Compute-in-Memory Primitives for Energy-Efficient Machine Learning
thesisposted on 26.07.2021, 11:01 by Amogh AgrawalAmogh Agrawal
Machine Learning (ML) workloads, being memory and compute-intensive, consume large amounts of power running on conventional computing systems, restricting their implementations to large-scale data centers. Thus, there is a need for building domain-specific hardware primitives for energy-efficient ML processing at the edge. One such approach is in-memory computing, which eliminates frequent and unnecessary data-transfers between the memory and the compute units, by directly computing the data where it is stored. Most of the chip area is consumed by on-chip SRAMs in both conventional von-Neumann systems (e.g. CPU/GPU) as well as application-specific ICs (e.g. TPU). Thus, we propose various circuit techniques to enable a range of computations such as bitwise Boolean and arithmetic computations, binary convolution operations, non-Boolean dot-product operations, lookup-table based computations, and spiking neural network implementation - all within standard SRAM memory arrays.
First, we propose X-SRAM, where, by using skewed sense amplifiers, bitwise Boolean operations such as NAND/NOR/XOR/IMP etc. can be enabled within 6T and 8T SRAM arrays. Moreover, exploiting the decoupled read/write ports in 8T SRAMs, we propose read-compute-store scheme where the computed data can directly be written back in the array simultaneously.
Second, we propose Xcel-RAM, where we show how binary convolutions can be enabled in 10T SRAM arrays for accelerating binary neural networks. We present charge sharing approach for performing XNOR operations followed by a population count (popcount) using both analog and digital techniques, highlighting the accuracy-energy tradeoff.
Third, we take this concept further and propose CASH-RAM, to accelerate non-Boolean operations, such as dot-products within standard 8T-SRAM arrays by utilizing the parasitic capacitances of bitlines and sourcelines. We analyze the non-idealities that arise due to analog computations and propose a self-compensation technique which reduces the effects of non-idealities, thereby reducing the errors.

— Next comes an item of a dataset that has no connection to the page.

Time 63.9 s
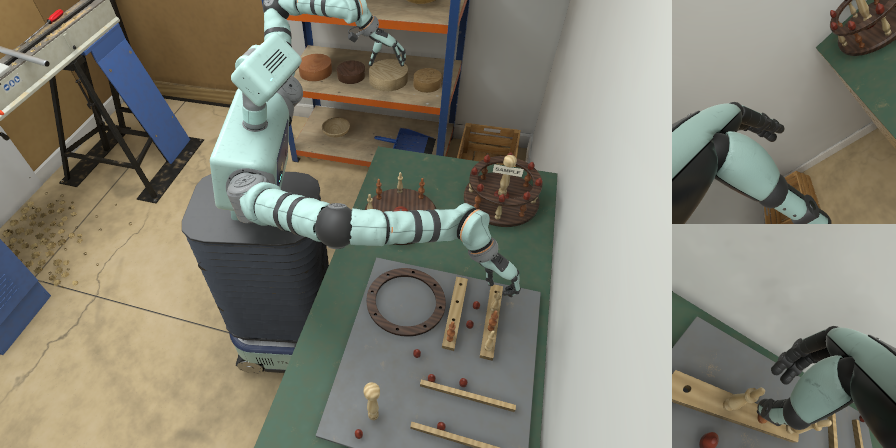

Fourth, we propose ROM-embedded caches, RECache, using standard 8T SRAMs, useful for lookup-table (LUT) based computations. We show that just by adding an extra word-line (WL) or a source-line (SL), the same bit-cell can store a ROM bit, as well as the usual RAM bit, while maintaining the performance and area-efficiency, thereby doubling the memory density. Further we propose SPARE, an in-memory, distributed processing architecture built on RECache, for accelerating spiking neural networks (SNNs), which often require high-order polynomials and transcendental functions for solving complex neuro-synaptic models.
Finally, we propose IMPULSE, a 10T-SRAM compute-in-memory (CIM) macro, specifically designed for state-of-the-art SNN inference. The inherent dynamics of the neuron membrane potential in SNNs allows processing of sequential learning tasks, avoiding the complexity of recurrent neural networks. The highly-sparse spike-based computations in such spatio-temporal data can be leveraged for energy-efficiency. However, the membrane potential incurs additional memory access bottlenecks in current SNN hardware. IMPULSE triew to tackle the above challenges. It consists of a fused weight (WMEM) and membrane potential (VMEM) memory and inherently exploits sparsity in input spikes. We propose staggered data mapping and re-configurable peripherals for handling different bit-precision requirements of WMEM and VMEM, while supporting multiple neuron functionalities. The proposed macro was fabricated in 65nm CMOS technology. We demonstrate a sentiment classification task from the IMDB dataset of movie reviews and show that the SNN achieves competitive accuracy with only a fraction of trainable parameters and effective operations compared to an LSTM network.
These circuit explorations to embed computations in standard memory structures shows that on-chip SRAMs can do much more than just store data and can be re-purposed as on-demand accelerators for a variety of applications.